Implement Time to Live in Amazon Neptune, Part 1: Property Graph

Time to Live (TTL) is a mechanism that helps determine the longevity or lifespan of data, files, infrastructure, or even entire environments. When working with data, it could represent the amount of time a leaderboard expires in memory before being reloaded from storage, or how long a file must be kept for regulatory or compliance reasons before being deleted. TTL is usually implemented as either a counter or timestamp that is applied to the object or objects that need to be expired. As a timestamp, this is usually, but not always, a valued determined by the Unix epoch – the number of milliseconds that have elapsed since midnight on January 1^st 1970.

In this post, we present how the TTL concept can be applied to data stored in your Amazon Neptune graph database. Neptune is a fully managed graph database service built for the cloud that makes it easier to build and run graph applications that work with highly connected datasets. We show you two separate options of how to create an efficient mechanism of implementing TTL in your Neptune graph database using an automated, event-driven architecture. Both options use AWS Lambda, a serverless compute service used to run code, and Amazon DynamoDB, a fast, flexible, NoSQL database service for single-digit millisecond performance at any scale.

This is part 1 of a series of posts dedicated to implementing Time to Live (TTL) in Amazon Neptune. Future posts cover more specific use-cases:

Implement Time to Live for supernodes and properties for property graphs in Amazon Neptune
Implement Time to Live for RDF graphs in Amazon Neptune

This post also assumes some working knowledge of the Gremlin and openCypher graph query languages. To learn more about these languages, refer to sample notebooks: Using Gremlin to Access the Graph and openCypher tutorials.

Design choices for TTL

In the first option, the client application is responsible for adding graph objects and TTL properties to both Neptune and DynamoDB. In the second option, the responsibility is moved away from the client application. We combine Neptune Streams, a change data log for your Neptune database, with Lambda to write details of graph objects with TTL properties to DynamoDB. For both options, graph objects are stored in DynamoDB where we use the native TTL feature of DynamoDB to automatically invoke a Lambda function when records expire.

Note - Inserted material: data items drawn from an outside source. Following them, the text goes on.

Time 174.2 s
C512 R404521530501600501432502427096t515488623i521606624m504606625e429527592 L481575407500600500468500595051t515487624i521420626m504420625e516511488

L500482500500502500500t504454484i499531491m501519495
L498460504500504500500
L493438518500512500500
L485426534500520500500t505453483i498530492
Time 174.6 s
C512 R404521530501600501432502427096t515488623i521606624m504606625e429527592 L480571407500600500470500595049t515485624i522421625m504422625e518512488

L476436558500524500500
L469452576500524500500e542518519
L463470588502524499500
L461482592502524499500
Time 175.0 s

The first approach we discuss to implement TTL in labeled property graphs within your Neptune cluster is to assign a property to each node and edge that represents the time by which the object should be removed. For example, by adding the property key-value pair TTL: 1673620444, you can periodically issue read queries to collect the IDs of the nodes and edges that need to be dropped. An example Gremlin query is as follows:

g.V().has('TTL', lte(1673620444)).id()

Then you issue a query to drop those nodes and edges, for example, in Gremlin:

g.V('ID1', 'ID2', ... 'IDX').drop()

Although this method works, it can introduce inefficiencies, such as:

Dedicating compute resources to the drop queries – A query like g.V().has('TTL', lte(1673620444)) can result in buffer cache churn, which can affect the performance of other concurrent read queries. In addition, this type of query can result in the possibility of higher ConcurrentModificationExceptions due to the increased number of mutation queries. To avoid this, you need to dedicate a specific read replica to running the queries that find expired items.
Spending extra cycles on drop queries, to make sure items are expired within a certain time period past their defined TTL – Because the process of expiration follows a poll instead of push process, you need to manage the run of queries that find expired items on a schedule to make sure you find and clean up expired items within their allowed clean up window.

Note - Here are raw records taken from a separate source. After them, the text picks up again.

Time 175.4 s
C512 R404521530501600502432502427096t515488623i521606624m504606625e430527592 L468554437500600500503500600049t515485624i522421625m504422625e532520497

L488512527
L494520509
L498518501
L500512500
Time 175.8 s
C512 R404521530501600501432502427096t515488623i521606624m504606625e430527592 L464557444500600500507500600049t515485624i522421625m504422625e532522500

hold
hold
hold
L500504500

An alternative approach to implementing TTL in your Neptune database is to use additional services that natively provide similar functionality, for example DynamoDB, to automatically track changes to the database and manage the TTL process for you. Using DynamoDB, you can leverage its existing time to live feature to notify you when a record has expired, and then delete the object from your graph. Using these additional services to help manage the TTL process also expands TTL capabilities to expiring not only at the node or edge granularity, but expiring individual properties as well (which is not easily done using the manual method, because Neptune doesn’t support metaproperties, which are properties of properties).

Important: DynamoDB TTL is a background process, and it cannot guarantee when an item will be deleted. As stated in the documentation, DynamoDB TTL typically removes the corresponding items within a few days of expiration. This is due to variance in the size and activity level of a table.

Overview of solution

Here we will explore each option in more detail.

Option 1 – Synchronously update TTL in DynamoDB

In the first option, it is the responsibility of the client application to first write objects to the Neptune graph, and then write the resulting IDs of those objects, as well as its desired TTL value, to DynamoDB. We use a special tracking table in DynamoDB where TTL is enabled on the field containing the TTL expiration value. When DynamoDB expires items from our tracking table, we use DynamoDB Streams to detect the expiry and run a Lambda function that will remove the specified object from the Neptune database.

The following diagram illustrates the architecture.

Option 1 design

It’s recommended practice to build in back-off and retry mechanisms into the parts of your application that accesses data stores. For example, if the application fails to write to Neptune, you could use this approach to retry the request until it’s successful, and then continue writing the data to DynamoDB. If the write to DynamoDB failed, you can use the same approach to retry the request until its also successful.

Option 2 – Asynchronously update TTL in DynamoDB

In the second option, the client application is no longer responsible for writing data to our DynamoDB table. Instead, we enable Neptune Streams on the Neptune database cluster. Neptune Streams is a way of capturing up to the last 90 days of changes made to your graph data. For more information, refer to Using Neptune Streams.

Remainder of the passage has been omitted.